CS154 Spring 2020Practice Final

To study for the final I would suggest you: (1) Know how to do (by heart) all the practice problems. (2) Go over your notes at least three times. Second and third time try to see how much you can remember from the first time. (3) Go over the homework problems. (4) Try to create your own problems similar to the ones I have given and solve them. (5) Skim the relevant sections from the book. (6) If you want to study in groups, at this point you are ready to quiz each other. The practice final is below. Here are some facts about the actual final: (a) It is comprehensive (b) It is open book, open notes, you will have at least 24 hours to do the test and upload it using the class homework submission mechanism. (d) Some problems will be dependent on some personal information about you such as your ID, and you will not receive credit if you don't make use of this information correctly. (e) It is 10 problems (3pts each), 6 problems will be on materials since the midterm, 4 problems will be from the topics of the midterm. (f) Two problems will be exactly (less typos) off of the practice final, and one will be off of the practice midterm.

1. Give an example of an ambiguous grammar. Give an example of string generated by the grammar with two distinct leftmost derivations.
2. Convert the grammar with rules `S -> Aba`, `C->D`, `D ->aab`, `B->Ac`, `E->ghc` to CNF. Assume `S` is the start variable.
3. Consider the grammar with rules `S->AT`, `S->c`, `T->SB`, `A->DD`, `B->b`, `D->a`. Assume `S` is the start variable. Show step-by-step how the CYK algorithm would determine if `aacb` was in the language generated by this grammar.
4. Draw a PDA capable of doing palindrome checking for string over the alphabet {a,b,c}.
5. Prove that CFLs are not closed intersection.
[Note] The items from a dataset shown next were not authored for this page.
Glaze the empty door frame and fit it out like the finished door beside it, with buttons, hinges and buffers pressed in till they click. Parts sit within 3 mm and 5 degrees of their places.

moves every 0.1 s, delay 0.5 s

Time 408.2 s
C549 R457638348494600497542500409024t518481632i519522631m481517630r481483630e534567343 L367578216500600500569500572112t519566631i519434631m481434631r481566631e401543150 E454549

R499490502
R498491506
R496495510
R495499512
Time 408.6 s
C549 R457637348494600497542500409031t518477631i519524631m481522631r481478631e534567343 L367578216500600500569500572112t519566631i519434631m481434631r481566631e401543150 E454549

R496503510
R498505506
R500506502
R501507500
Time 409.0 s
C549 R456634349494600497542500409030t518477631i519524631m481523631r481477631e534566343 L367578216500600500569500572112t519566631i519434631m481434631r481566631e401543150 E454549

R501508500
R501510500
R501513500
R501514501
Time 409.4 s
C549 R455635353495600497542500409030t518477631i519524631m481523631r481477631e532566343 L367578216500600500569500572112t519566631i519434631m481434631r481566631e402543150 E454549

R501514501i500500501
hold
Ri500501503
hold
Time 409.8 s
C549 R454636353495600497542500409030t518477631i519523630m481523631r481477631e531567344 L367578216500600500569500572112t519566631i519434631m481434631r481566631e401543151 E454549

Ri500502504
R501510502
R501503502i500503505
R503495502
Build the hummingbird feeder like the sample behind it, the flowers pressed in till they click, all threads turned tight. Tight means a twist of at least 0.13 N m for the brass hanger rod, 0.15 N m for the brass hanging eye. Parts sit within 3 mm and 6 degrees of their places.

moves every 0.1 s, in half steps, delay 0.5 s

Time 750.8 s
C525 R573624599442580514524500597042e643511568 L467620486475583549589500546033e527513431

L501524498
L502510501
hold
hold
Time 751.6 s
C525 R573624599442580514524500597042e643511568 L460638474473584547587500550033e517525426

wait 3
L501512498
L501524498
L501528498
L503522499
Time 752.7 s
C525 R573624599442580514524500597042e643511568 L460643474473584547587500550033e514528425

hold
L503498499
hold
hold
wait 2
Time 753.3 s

6. Modify the PDA definition so that rather than a machine having one stack it now supports two stacks. Show this model can simulate a Turing Machine and that a Turing Machine can simulate a two stack PDA.
7. Carefully define the class SPACE(f(n)) using offline Turing Machines, so that classes like SPACE(log n) are meaningful. Prove an analog of our linear speed-up theorem for space complexity classes.
8. Define the following concepts and give an example: (a) universal Turing Machine, (b) co-r.e.-complete language, (c) co-NP complete language.
9. Define computation history. Prove `E_{LBA}` is undecidable using a computation history argument.
10. Use Rice's theorem to show that the question of whether a Turing Machine correctly accepts the same strings written in ASCII as Professor Pollett would call solutions to this problem is undecidable.